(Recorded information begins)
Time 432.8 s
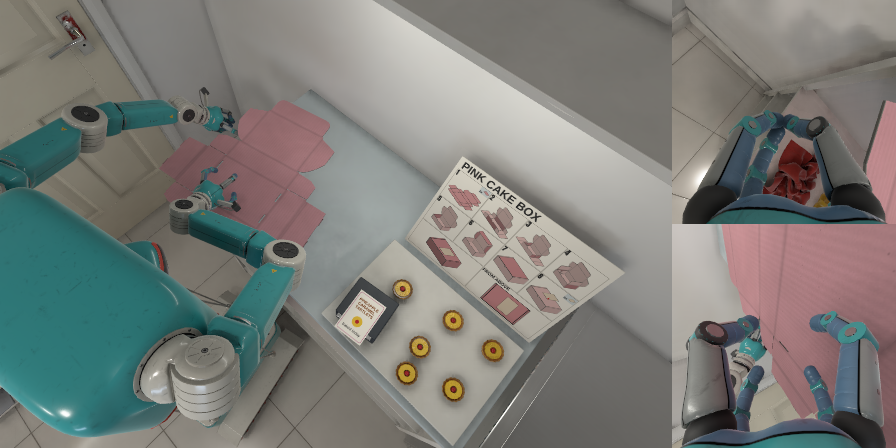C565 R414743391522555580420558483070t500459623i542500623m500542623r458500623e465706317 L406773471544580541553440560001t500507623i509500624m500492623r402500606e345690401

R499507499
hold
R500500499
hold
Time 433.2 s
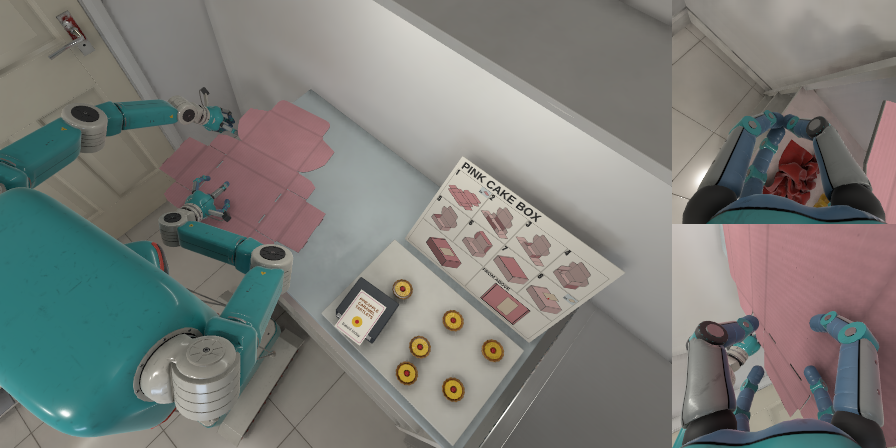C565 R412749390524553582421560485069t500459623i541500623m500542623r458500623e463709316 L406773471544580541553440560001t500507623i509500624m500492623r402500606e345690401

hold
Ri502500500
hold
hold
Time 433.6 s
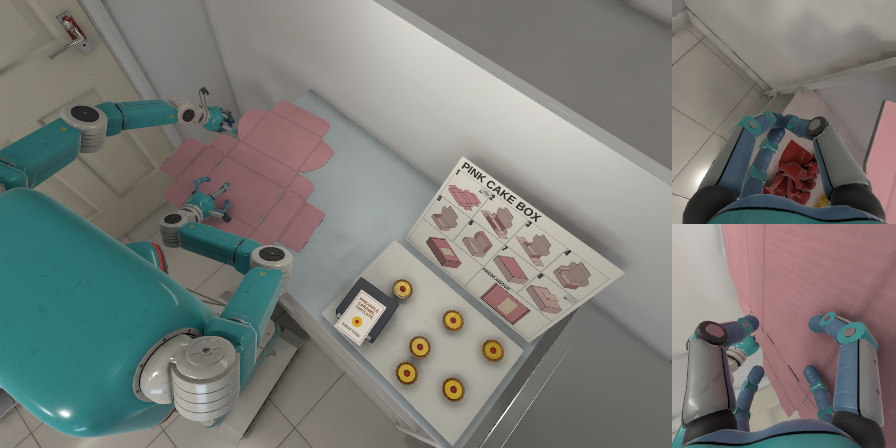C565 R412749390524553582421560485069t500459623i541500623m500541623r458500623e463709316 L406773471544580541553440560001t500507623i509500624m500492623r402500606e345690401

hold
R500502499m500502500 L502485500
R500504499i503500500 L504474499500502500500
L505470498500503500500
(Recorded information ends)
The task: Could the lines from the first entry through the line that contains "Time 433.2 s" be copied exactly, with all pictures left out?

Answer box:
Time 432.8 s
C565 R414743391522555580420558483070t500459623i542500623m500542623r458500623e465706317 L406773471544580541553440560001t500507623i509500624m500492623r402500606e345690401

R499507499
hold
R500500499
hold
Time 433.2 s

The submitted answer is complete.